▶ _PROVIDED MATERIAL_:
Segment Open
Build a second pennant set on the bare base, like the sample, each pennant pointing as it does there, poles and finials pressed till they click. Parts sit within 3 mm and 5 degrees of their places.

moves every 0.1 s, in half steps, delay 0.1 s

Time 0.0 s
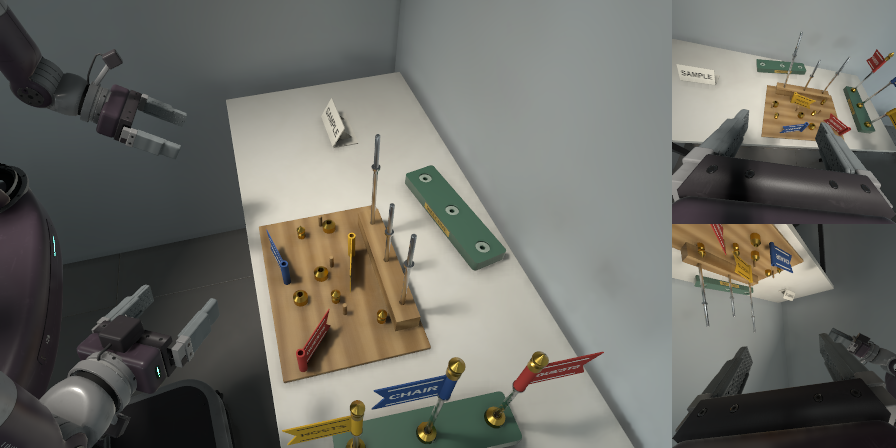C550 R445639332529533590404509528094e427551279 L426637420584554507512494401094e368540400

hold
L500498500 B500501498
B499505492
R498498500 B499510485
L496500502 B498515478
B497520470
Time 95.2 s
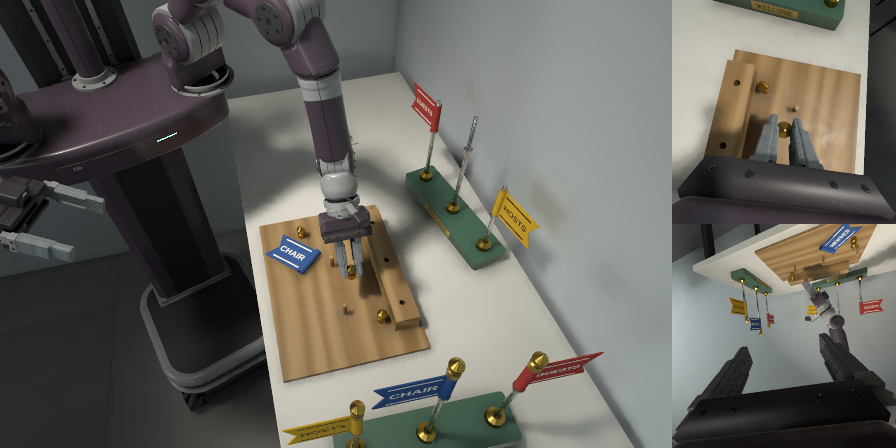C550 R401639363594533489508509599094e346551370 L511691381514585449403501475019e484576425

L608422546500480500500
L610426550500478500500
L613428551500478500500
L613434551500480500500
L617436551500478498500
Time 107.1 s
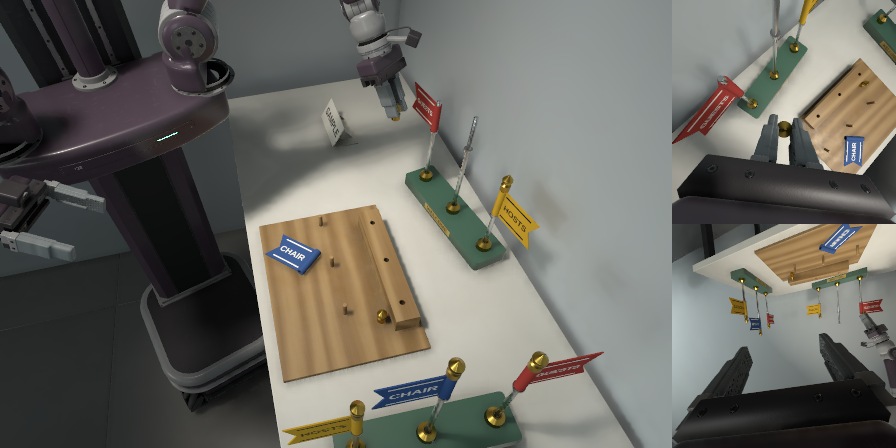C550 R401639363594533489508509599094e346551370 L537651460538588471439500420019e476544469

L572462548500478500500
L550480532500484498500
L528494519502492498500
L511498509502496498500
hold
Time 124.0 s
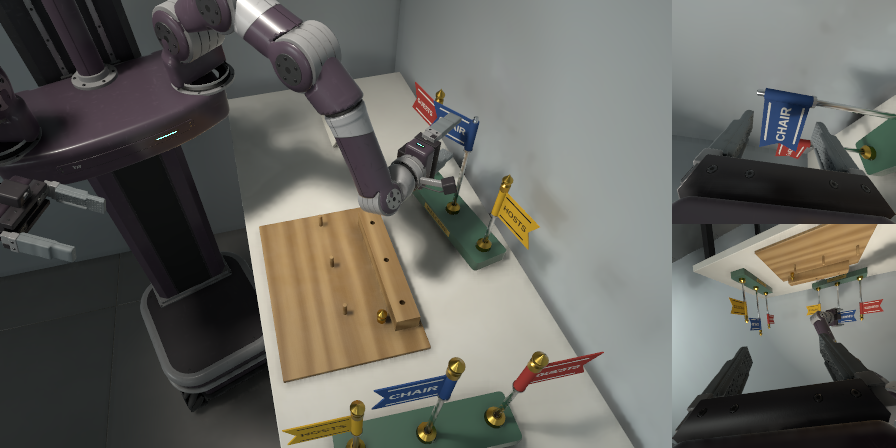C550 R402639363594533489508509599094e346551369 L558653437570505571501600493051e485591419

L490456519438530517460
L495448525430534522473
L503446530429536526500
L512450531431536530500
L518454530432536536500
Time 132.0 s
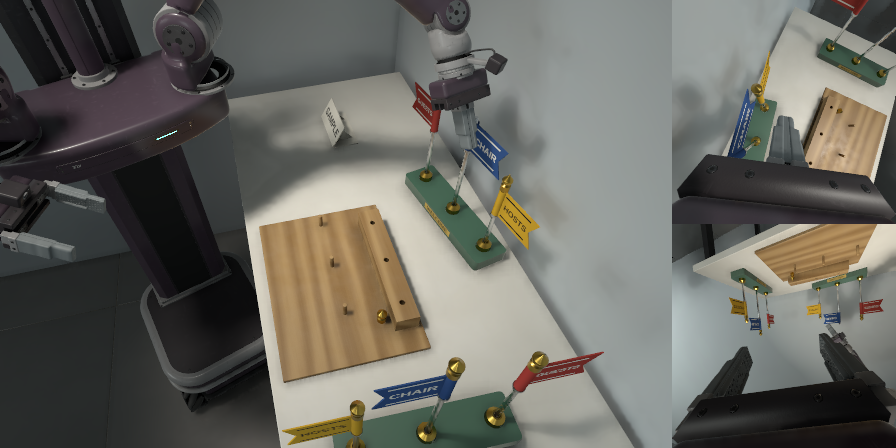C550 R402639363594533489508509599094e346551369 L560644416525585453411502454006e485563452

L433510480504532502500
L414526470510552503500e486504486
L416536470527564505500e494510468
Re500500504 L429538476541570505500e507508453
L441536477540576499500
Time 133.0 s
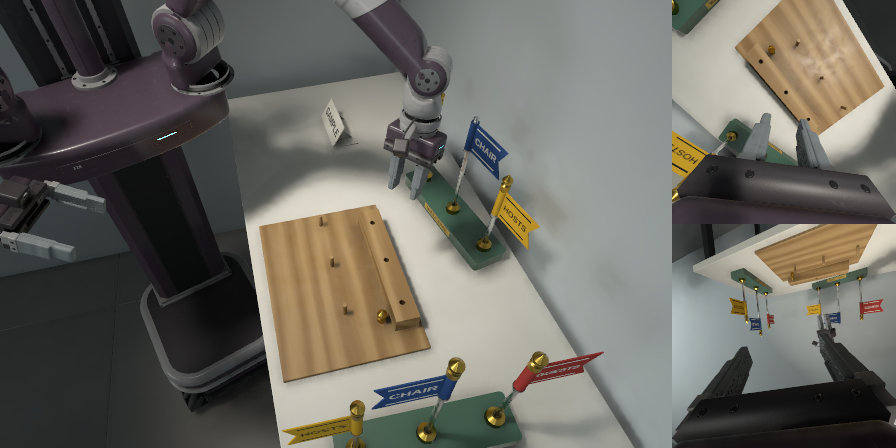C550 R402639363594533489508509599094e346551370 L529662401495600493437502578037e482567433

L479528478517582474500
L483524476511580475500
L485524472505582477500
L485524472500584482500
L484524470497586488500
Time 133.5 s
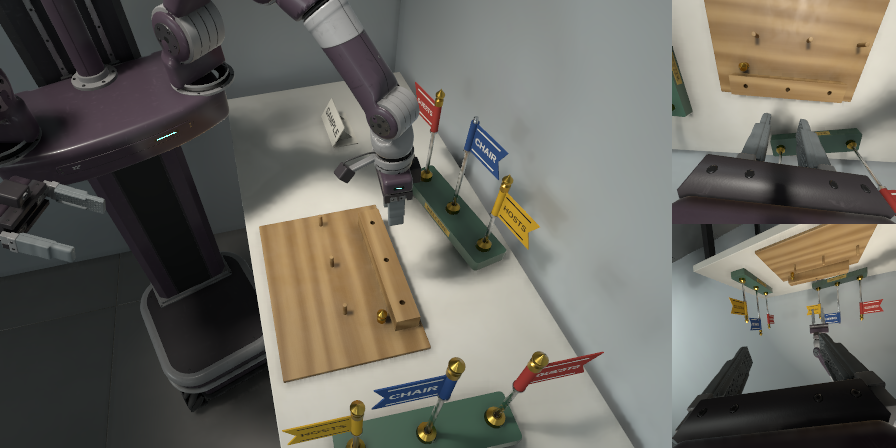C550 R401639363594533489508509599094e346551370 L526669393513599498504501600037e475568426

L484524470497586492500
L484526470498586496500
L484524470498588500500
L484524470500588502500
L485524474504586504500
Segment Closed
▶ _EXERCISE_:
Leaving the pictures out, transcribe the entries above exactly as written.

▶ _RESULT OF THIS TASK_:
Build a second pennant set on the bare base, like the sample, each pennant pointing as it does there, poles and finials pressed till they click. Parts sit within 3 mm and 5 degrees of their places.

moves every 0.1 s, in half steps, delay 0.1 s

Time 0.0 s
C550 R445639332529533590404509528094e427551279 L426637420584554507512494401094e368540400

hold
L500498500 B500501498
B499505492
R498498500 B499510485
L496500502 B498515478
B497520470
Time 95.2 s
C550 R401639363594533489508509599094e346551370 L511691381514585449403501475019e484576425

L608422546500480500500
L610426550500478500500
L613428551500478500500
L613434551500480500500
L617436551500478498500
Time 107.1 s
C550 R401639363594533489508509599094e346551370 L537651460538588471439500420019e476544469

L572462548500478500500
L550480532500484498500
L528494519502492498500
L511498509502496498500
hold
Time 124.0 s
C550 R402639363594533489508509599094e346551369 L558653437570505571501600493051e485591419

L490456519438530517460
L495448525430534522473
L503446530429536526500
L512450531431536530500
L518454530432536536500
Time 132.0 s
C550 R402639363594533489508509599094e346551369 L560644416525585453411502454006e485563452

L433510480504532502500
L414526470510552503500e486504486
L416536470527564505500e494510468
Re500500504 L429538476541570505500e507508453
L441536477540576499500
Time 133.0 s
C550 R402639363594533489508509599094e346551370 L529662401495600493437502578037e482567433

L479528478517582474500
L483524476511580475500
L485524472505582477500
L485524472500584482500
L484524470497586488500
Time 133.5 s
C550 R401639363594533489508509599094e346551370 L526669393513599498504501600037e475568426

L484524470497586492500
L484526470498586496500
L484524470498588500500
L484524470500588502500
L485524474504586504500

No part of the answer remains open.